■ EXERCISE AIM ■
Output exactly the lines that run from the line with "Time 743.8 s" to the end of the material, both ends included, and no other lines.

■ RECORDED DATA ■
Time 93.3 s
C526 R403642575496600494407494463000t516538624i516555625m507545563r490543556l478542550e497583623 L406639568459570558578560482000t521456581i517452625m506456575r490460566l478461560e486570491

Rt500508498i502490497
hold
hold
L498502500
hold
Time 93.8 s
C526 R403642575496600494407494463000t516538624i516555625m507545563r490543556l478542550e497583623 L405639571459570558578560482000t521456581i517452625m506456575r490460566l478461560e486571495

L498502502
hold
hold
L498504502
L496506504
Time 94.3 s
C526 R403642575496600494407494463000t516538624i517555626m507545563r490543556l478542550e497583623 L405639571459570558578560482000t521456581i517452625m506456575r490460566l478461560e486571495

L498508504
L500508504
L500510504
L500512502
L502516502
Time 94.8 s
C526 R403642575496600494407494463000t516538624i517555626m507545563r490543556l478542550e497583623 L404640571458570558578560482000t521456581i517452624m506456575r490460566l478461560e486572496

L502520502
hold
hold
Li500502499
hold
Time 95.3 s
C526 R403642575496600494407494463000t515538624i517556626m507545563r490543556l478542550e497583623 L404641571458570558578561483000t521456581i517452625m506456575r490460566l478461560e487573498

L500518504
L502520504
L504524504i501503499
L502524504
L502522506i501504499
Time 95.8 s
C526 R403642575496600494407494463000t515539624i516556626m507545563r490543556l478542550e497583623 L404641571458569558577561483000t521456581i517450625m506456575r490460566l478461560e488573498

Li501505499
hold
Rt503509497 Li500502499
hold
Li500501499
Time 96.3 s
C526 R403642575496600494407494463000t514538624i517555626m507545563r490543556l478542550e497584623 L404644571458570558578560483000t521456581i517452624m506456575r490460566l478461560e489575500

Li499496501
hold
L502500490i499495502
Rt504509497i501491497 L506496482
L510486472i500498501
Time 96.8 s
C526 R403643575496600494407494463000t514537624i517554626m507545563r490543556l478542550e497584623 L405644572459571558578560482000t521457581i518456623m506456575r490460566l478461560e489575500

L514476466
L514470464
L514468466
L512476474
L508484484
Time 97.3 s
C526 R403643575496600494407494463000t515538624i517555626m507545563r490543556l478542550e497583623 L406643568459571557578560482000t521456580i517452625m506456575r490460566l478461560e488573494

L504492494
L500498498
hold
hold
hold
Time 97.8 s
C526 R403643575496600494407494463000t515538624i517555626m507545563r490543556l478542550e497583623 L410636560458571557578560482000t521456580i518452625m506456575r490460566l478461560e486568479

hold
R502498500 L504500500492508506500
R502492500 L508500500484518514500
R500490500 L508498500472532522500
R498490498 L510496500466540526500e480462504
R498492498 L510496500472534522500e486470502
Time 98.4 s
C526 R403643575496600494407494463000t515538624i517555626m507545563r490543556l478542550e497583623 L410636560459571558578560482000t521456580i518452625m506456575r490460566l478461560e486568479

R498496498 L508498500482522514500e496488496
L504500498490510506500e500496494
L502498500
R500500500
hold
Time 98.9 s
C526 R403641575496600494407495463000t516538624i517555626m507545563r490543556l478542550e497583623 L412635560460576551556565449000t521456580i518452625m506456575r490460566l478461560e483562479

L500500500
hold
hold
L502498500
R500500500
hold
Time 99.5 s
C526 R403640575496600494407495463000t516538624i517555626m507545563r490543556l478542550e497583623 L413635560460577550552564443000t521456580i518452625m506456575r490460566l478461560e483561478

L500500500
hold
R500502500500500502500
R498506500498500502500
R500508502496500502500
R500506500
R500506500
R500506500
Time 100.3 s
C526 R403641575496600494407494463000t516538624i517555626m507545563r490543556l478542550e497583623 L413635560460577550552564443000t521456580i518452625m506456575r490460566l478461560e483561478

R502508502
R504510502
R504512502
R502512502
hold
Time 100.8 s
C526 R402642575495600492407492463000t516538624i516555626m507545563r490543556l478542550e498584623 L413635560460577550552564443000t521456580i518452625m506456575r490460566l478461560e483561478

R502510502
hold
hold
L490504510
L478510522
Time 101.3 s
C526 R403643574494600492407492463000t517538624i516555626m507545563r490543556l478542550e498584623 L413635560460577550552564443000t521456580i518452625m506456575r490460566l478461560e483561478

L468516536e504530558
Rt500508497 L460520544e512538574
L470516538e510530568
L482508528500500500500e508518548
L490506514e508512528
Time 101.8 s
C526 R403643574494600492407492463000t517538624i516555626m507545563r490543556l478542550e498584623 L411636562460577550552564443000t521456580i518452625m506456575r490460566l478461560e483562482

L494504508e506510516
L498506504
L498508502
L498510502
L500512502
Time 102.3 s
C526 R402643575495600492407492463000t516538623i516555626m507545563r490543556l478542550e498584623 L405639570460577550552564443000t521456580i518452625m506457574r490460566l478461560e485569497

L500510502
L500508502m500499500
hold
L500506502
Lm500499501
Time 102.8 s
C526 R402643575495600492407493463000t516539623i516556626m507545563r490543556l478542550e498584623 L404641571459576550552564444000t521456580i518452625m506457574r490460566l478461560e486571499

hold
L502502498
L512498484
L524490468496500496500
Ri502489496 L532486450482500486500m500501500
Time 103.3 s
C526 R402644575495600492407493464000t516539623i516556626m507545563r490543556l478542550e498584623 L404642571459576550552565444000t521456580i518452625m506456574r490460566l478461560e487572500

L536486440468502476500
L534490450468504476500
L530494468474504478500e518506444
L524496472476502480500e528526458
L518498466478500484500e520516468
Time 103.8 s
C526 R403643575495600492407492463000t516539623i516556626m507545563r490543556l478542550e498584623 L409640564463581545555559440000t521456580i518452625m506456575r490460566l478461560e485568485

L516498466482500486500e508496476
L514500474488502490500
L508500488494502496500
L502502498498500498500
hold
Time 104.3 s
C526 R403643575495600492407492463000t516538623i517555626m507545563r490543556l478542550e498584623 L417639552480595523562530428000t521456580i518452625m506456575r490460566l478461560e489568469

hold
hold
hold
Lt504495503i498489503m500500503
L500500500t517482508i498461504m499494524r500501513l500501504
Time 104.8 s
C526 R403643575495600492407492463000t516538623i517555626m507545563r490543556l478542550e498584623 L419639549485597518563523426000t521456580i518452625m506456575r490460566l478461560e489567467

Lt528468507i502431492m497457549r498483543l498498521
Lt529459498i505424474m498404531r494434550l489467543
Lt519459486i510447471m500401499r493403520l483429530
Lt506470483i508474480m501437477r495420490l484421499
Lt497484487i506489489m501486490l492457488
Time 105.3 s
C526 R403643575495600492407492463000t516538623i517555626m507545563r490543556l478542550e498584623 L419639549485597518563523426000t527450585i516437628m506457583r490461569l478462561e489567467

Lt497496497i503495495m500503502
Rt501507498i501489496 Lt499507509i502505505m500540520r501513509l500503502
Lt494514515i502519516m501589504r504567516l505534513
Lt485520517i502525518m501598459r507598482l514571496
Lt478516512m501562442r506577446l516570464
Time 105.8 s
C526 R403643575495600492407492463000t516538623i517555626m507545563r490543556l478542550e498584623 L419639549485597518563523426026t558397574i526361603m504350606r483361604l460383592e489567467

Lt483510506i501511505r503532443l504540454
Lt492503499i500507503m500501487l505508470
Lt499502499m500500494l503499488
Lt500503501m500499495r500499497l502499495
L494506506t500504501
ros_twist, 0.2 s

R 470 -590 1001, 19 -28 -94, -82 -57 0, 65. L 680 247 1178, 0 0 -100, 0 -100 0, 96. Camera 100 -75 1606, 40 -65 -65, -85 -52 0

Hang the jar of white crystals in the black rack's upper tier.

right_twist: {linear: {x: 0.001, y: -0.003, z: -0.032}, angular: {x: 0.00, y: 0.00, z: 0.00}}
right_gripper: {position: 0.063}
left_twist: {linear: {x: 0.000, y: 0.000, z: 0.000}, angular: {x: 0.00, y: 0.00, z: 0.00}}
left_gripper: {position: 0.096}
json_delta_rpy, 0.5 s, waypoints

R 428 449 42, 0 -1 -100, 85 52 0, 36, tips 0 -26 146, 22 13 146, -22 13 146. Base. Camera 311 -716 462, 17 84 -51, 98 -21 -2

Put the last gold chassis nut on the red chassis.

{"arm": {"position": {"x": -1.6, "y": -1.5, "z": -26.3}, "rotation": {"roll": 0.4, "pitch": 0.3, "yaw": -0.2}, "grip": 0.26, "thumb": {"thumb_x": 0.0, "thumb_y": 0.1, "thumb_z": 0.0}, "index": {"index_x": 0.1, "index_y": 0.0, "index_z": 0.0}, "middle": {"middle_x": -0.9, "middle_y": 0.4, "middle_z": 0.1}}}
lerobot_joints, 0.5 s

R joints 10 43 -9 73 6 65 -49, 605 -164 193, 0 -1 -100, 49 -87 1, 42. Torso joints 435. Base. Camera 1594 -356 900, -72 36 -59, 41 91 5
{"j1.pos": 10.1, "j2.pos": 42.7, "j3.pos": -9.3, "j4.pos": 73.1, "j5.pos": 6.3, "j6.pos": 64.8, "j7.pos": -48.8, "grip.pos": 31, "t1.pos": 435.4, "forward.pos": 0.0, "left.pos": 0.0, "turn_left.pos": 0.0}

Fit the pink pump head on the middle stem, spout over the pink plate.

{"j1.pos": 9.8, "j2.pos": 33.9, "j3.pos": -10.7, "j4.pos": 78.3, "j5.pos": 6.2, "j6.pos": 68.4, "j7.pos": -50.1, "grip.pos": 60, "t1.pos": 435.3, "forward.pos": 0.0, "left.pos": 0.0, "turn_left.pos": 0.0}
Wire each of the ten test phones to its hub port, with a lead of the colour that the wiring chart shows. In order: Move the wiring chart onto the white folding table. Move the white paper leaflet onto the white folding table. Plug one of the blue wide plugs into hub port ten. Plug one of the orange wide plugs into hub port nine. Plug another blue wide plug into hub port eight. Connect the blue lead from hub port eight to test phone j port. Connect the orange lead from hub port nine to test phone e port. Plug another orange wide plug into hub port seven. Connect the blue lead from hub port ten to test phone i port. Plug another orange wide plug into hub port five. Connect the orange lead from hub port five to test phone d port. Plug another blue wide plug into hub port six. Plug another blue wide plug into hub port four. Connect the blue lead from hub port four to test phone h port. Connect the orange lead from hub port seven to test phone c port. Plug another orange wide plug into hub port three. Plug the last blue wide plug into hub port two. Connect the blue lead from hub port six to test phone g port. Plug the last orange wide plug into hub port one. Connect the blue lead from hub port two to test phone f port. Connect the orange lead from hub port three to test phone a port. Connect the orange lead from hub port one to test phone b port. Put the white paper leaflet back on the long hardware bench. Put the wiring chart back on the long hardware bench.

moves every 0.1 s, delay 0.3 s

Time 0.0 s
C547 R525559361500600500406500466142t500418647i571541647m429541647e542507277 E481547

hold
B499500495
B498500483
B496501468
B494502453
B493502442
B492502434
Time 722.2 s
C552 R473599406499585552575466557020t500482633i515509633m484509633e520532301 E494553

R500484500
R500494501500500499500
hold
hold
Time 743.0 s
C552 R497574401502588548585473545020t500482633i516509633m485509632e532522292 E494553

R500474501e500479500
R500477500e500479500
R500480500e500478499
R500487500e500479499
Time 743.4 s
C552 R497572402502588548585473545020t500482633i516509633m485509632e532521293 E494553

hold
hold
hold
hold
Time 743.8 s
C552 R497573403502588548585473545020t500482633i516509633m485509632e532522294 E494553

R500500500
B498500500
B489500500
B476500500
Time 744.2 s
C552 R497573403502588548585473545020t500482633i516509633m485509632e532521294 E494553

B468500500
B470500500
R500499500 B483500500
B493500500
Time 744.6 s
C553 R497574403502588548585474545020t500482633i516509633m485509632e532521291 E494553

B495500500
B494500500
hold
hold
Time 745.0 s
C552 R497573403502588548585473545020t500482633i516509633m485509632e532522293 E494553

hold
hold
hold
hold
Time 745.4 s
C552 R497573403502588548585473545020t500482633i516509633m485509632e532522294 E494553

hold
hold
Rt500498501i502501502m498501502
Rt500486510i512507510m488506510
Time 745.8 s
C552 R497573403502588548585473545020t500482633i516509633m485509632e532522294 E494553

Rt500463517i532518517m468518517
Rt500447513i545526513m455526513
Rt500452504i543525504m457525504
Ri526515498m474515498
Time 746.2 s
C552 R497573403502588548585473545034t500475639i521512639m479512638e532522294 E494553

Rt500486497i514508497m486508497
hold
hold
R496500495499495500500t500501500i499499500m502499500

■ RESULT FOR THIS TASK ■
Time 743.8 s
C552 R497573403502588548585473545020t500482633i516509633m485509632e532522294 E494553

R500500500
B498500500
B489500500
B476500500
Time 744.2 s
C552 R497573403502588548585473545020t500482633i516509633m485509632e532521294 E494553

B468500500
B470500500
R500499500 B483500500
B493500500
Time 744.6 s
C553 R497574403502588548585474545020t500482633i516509633m485509632e532521291 E494553

B495500500
B494500500
hold
hold
Time 745.0 s
C552 R497573403502588548585473545020t500482633i516509633m485509632e532522293 E494553

hold
hold
hold
hold
Time 745.4 s
C552 R497573403502588548585473545020t500482633i516509633m485509632e532522294 E494553

hold
hold
Rt500498501i502501502m498501502
Rt500486510i512507510m488506510
Time 745.8 s
C552 R497573403502588548585473545020t500482633i516509633m485509632e532522294 E494553

Rt500463517i532518517m468518517
Rt500447513i545526513m455526513
Rt500452504i543525504m457525504
Ri526515498m474515498
Time 746.2 s
C552 R497573403502588548585473545034t500475639i521512639m479512638e532522294 E494553

Rt500486497i514508497m486508497
hold
hold
R496500495499495500500t500501500i499499500m502499500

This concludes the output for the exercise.